Última entrevista da série especial
25 de maio - Dia Nacional da Adoção
Entrevista com João Nogueira, pedagogo e pai do Eduardo, da Yasmin, da Ana Clara, da Maria Luiza, da Mariana e da Eduarda
Fotos: Arquivo pessoal
A cumplicidade estampada nas fotos da família Nogueira ainda é, para muitos brasileiros e brasileiras, um ponto distante de um longo caminho até a formalização de um processo de adoção.
De acordo com levantamento do Conselho Nacional de Justiça (CNJ), não é o número de casais habilitados e nem a burocracia o que mais separa o desejo da construção de um vínculo familiar.

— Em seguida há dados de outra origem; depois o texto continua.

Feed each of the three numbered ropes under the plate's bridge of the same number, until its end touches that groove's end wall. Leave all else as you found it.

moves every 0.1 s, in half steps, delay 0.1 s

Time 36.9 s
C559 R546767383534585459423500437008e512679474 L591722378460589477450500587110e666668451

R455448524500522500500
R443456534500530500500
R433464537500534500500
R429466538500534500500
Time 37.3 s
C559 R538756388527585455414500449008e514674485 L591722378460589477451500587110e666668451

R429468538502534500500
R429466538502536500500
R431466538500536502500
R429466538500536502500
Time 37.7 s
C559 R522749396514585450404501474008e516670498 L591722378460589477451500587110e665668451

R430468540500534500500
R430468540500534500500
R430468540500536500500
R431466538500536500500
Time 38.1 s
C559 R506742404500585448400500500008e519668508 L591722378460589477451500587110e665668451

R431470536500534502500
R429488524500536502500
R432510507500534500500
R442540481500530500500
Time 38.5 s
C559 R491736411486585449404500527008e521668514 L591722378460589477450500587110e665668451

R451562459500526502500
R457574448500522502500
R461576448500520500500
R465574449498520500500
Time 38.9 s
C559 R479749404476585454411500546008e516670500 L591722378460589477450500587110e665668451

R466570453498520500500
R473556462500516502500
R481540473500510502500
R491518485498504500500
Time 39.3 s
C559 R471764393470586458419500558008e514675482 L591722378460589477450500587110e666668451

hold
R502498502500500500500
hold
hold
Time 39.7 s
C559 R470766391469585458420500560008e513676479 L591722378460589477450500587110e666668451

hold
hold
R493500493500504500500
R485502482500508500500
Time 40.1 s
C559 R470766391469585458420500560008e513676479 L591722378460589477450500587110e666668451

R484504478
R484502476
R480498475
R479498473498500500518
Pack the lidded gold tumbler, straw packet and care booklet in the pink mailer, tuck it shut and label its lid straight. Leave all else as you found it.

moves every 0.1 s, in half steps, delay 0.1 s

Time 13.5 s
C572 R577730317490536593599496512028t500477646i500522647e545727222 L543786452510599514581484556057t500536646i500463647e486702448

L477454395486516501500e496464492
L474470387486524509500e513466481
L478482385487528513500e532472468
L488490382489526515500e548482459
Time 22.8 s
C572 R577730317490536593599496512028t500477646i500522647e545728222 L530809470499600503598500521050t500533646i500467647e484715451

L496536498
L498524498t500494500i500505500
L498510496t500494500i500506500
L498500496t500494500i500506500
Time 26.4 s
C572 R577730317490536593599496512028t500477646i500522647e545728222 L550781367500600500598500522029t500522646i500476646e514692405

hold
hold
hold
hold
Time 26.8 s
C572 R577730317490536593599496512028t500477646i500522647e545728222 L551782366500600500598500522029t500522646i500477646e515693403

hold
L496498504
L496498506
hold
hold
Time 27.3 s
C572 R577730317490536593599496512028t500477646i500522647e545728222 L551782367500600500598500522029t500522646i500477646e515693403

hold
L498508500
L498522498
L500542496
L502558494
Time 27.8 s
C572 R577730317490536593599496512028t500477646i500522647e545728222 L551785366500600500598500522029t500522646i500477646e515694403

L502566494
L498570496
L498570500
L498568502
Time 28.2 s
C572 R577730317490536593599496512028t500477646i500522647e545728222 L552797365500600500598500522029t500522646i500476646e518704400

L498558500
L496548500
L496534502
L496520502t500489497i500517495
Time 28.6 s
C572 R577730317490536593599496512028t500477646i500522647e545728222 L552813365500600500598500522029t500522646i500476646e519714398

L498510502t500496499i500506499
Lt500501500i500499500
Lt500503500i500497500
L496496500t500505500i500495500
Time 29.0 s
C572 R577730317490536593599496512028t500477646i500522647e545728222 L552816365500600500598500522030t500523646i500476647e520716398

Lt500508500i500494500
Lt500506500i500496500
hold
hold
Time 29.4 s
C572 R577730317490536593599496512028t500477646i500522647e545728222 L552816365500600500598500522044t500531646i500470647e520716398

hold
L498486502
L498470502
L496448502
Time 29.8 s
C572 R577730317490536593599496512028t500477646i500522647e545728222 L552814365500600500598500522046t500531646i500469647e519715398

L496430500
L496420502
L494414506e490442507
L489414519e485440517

Segundo dados do Cadastro Nacional de Adoção, do total de 33,6 mil pretendentes à condição de pai e/ou mãe no País, somente 35,6% aceitam adotar crianças e adolescentes com mais de 3 anos de idade; menos de 21,5% consideram adotar irmãos e 46,5% são indiferentes à raça da criança. Essa realidade já era conhecida por João Nogueira e a esposa, Thamara, quando decidiram adotar seis filhos, uma experiência que João compartilha nesta entrevista.
Como foi a decisão da família e o processo para adotar as crianças?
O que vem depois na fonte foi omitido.